Pupils seemed eager to take part, and there was certainly no “off-task behaviour” as Ms McGrane calls it. But 11-year-old David Allcock put it more plainly. His teacher’s probing approach, he said, “makes you get your brain working”.

One of McGrane’s favourite strategies is called “mysteries”. It requires pupils to organise 30 statements to explain their answer to a question. She said: “When a child is stuck and you ask them what they are stuck on they often find it difficult to explain. But when you see them physically working on the table you can interpret what is going on in the brain and where the problem lies.”

St Thomas More is a training school and has beacon status. Over 60 per cent of its 1,300 pupils, drawn from an area of high unemployment, gained five higher-grade GCSEs last year.

It is a member of the North-east school-based research consortium into thinking skills, a partnership between the Thinking Skills Research Centre, Newcastle University, North Tyneside and Northumberland education authorities and six secondaries. It is one of four consortia established by the Teacher Training Agency three years ago to undertake classroom-based research.

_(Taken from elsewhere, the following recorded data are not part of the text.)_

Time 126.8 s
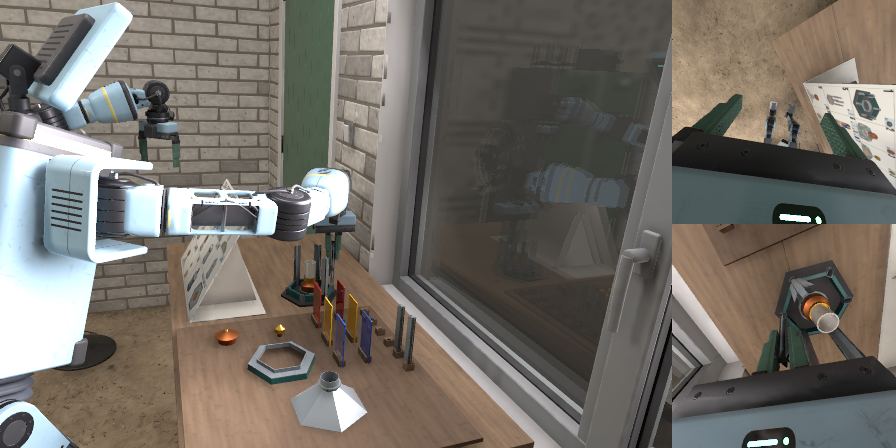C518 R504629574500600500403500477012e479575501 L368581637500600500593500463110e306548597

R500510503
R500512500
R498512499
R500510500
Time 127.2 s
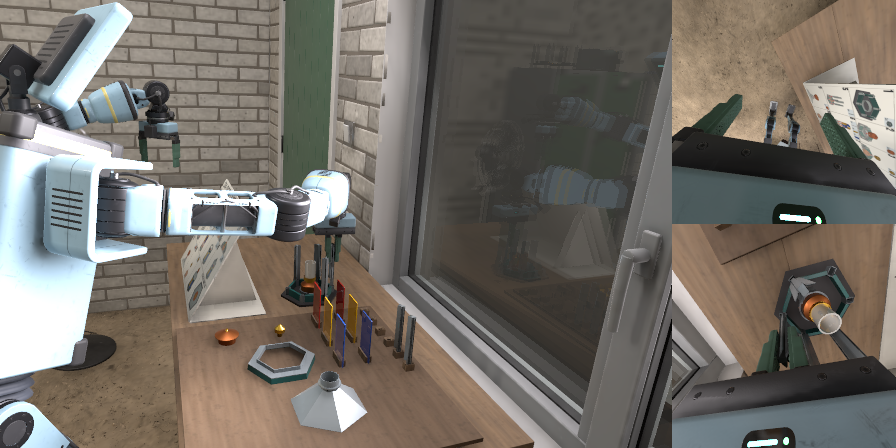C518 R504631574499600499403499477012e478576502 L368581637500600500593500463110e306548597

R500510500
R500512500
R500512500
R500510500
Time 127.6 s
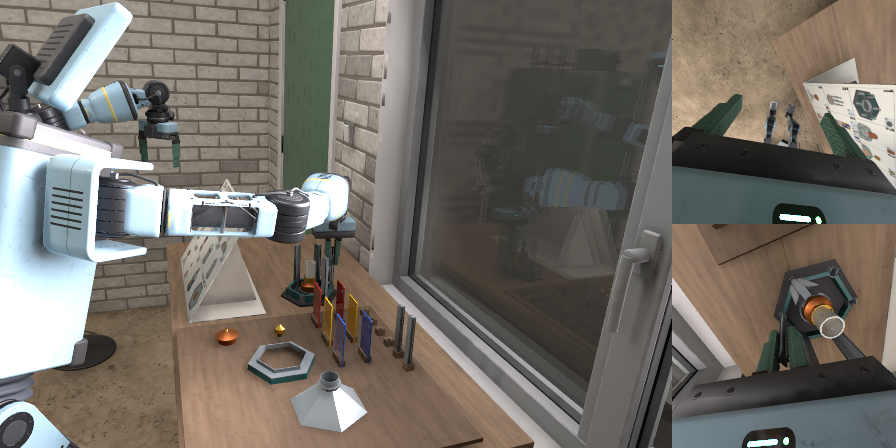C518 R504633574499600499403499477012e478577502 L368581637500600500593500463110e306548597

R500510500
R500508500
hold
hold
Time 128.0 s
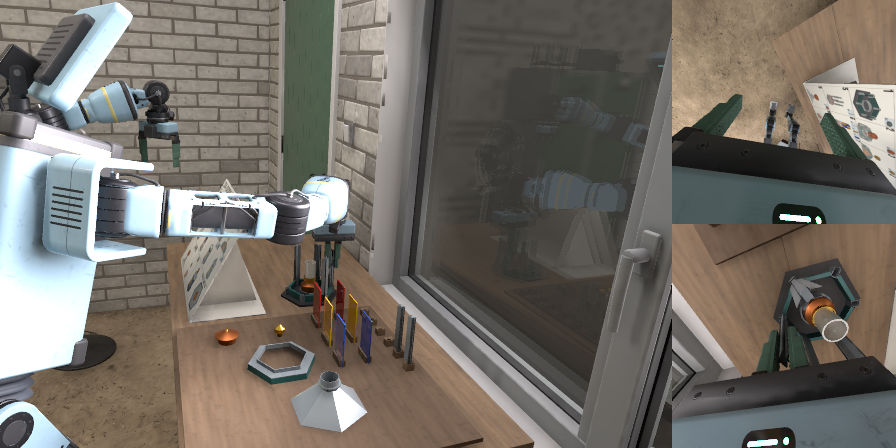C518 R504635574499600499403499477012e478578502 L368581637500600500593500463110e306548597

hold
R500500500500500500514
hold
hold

Ms McGrane, 29, is in charge of training in teaching and learning, but she is also responsible for the development of thinking skills in the school. She became a convert to the movement as a student teacher under Dr David Leat at Newcastle, the author of Thinking Through Geography (Chris Kington Publishing, pound;25).

No fewer than 27 teachers at St Thomas More are now involved in developing a whole-school, cross-curricular approach to thinking skills. This has involved keeping a video recording of “thinking” lessons and analysing practice, maintaining journals and asking pupils to keep logs.

“The research has made us reflect greatly on the process of how we teach and how children learn. We believe that the kids’ ability to handle and process information has improved; writing has become more analytical; pupils give longer responses to questions and are able to pose probing, open questions,” she said.

The key to success had been the use of debriefing in lessons in which teachers encouraged pupils to talk about their solutions.

Michael Moat, 17, an A-level geographer, believes he has gained enormously from the approach. He said: “I was one of those who would sit back and let the lesson flow over them. Now I have become more confident about asking questions and about developing the detail of my arguments.

“This approach pushes you to think about other factors rather than hanging onto one thing.”